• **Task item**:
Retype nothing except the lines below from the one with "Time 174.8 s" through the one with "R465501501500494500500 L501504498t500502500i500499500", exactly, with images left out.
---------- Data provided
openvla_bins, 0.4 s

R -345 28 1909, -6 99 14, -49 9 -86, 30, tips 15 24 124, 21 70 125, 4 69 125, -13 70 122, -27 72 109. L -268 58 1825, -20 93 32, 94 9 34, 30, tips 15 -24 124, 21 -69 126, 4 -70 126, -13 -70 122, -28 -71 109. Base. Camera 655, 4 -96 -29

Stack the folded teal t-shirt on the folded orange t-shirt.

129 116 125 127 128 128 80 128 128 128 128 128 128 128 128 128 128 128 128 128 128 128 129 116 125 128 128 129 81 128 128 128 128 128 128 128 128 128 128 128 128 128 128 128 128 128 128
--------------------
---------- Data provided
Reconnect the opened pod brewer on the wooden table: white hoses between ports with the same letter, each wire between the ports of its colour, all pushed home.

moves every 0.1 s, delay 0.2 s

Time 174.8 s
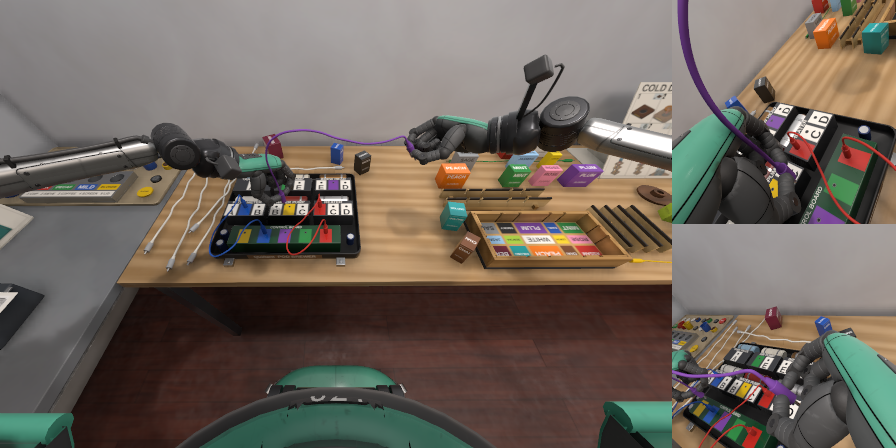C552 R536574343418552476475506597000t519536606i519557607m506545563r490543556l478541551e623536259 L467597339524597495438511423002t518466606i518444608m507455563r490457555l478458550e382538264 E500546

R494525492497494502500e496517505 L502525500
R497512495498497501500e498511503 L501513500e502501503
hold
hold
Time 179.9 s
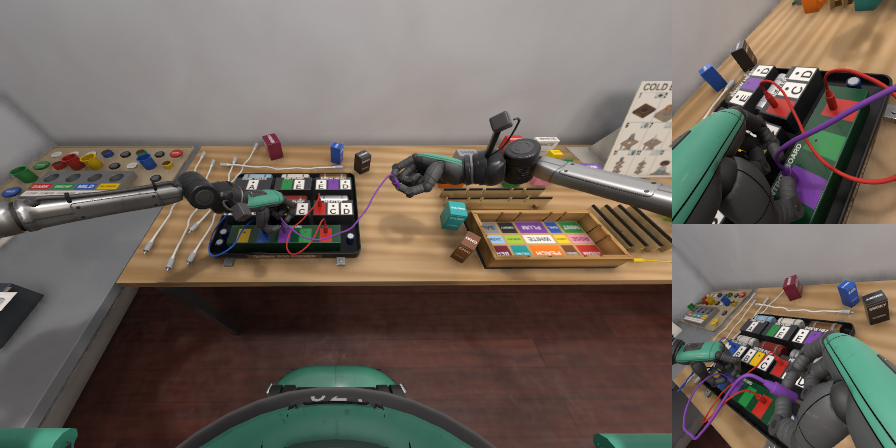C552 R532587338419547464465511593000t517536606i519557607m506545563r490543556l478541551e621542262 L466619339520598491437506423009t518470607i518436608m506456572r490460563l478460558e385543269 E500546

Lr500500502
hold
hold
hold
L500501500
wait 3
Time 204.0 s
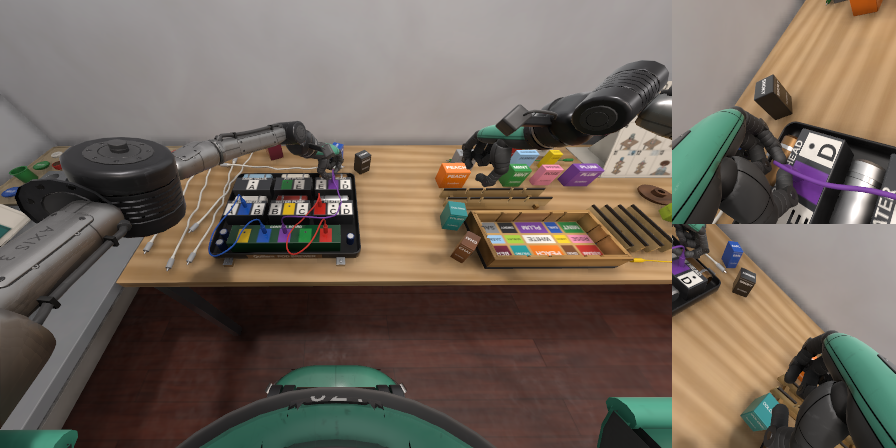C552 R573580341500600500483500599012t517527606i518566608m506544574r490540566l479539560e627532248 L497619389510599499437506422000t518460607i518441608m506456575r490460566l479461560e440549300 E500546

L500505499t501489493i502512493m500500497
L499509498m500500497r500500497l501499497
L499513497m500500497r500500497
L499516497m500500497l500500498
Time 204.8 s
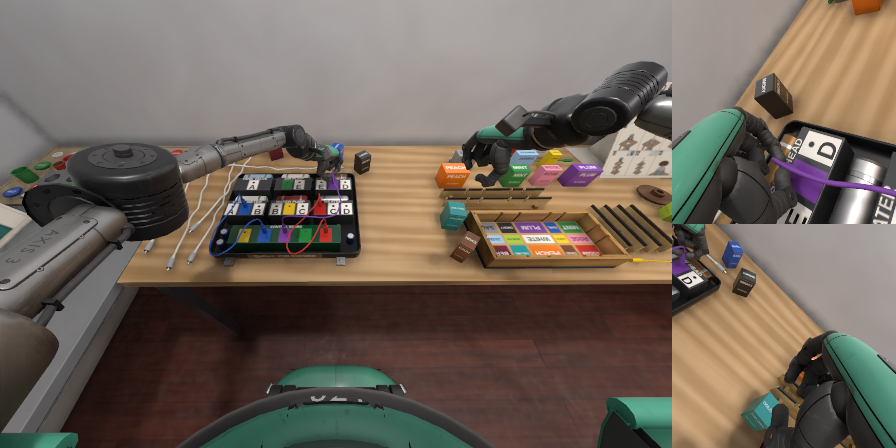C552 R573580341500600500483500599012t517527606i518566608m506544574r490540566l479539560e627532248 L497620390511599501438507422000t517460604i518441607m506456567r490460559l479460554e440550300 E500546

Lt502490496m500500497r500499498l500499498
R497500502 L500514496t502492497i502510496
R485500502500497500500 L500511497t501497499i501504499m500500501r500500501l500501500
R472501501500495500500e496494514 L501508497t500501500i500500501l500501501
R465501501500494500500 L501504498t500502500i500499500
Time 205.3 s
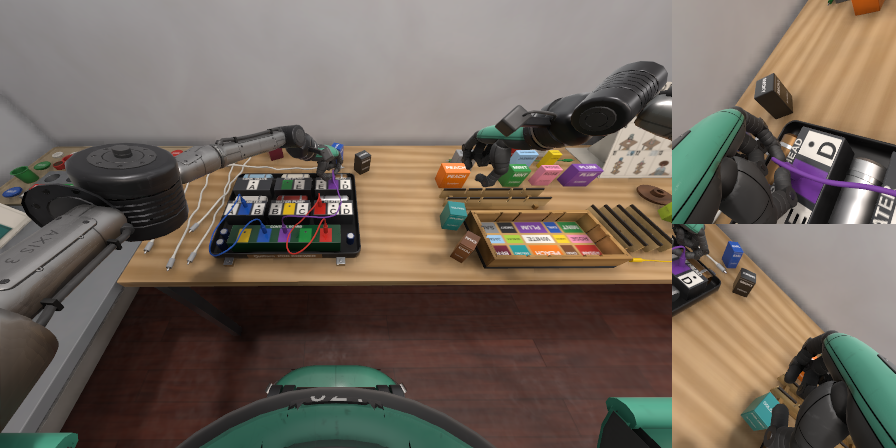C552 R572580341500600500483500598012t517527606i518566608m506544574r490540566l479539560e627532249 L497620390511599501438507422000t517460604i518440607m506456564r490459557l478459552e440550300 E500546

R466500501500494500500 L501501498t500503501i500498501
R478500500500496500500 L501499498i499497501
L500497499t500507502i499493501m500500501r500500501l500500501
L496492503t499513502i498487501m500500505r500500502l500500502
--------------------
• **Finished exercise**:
Time 174.8 s
C552 R536574343418552476475506597000t519536606i519557607m506545563r490543556l478541551e623536259 L467597339524597495438511423002t518466606i518444608m507455563r490457555l478458550e382538264 E500546

R494525492497494502500e496517505 L502525500
R497512495498497501500e498511503 L501513500e502501503
hold
hold
Time 179.9 s
C552 R532587338419547464465511593000t517536606i519557607m506545563r490543556l478541551e621542262 L466619339520598491437506423009t518470607i518436608m506456572r490460563l478460558e385543269 E500546

Lr500500502
hold
hold
hold
L500501500
wait 3
Time 204.0 s
C552 R573580341500600500483500599012t517527606i518566608m506544574r490540566l479539560e627532248 L497619389510599499437506422000t518460607i518441608m506456575r490460566l479461560e440549300 E500546

L500505499t501489493i502512493m500500497
L499509498m500500497r500500497l501499497
L499513497m500500497r500500497
L499516497m500500497l500500498
Time 204.8 s
C552 R573580341500600500483500599012t517527606i518566608m506544574r490540566l479539560e627532248 L497620390511599501438507422000t517460604i518441607m506456567r490460559l479460554e440550300 E500546

Lt502490496m500500497r500499498l500499498
R497500502 L500514496t502492497i502510496
R485500502500497500500 L500511497t501497499i501504499m500500501r500500501l500501500
R472501501500495500500e496494514 L501508497t500501500i500500501l500501501
R465501501500494500500 L501504498t500502500i500499500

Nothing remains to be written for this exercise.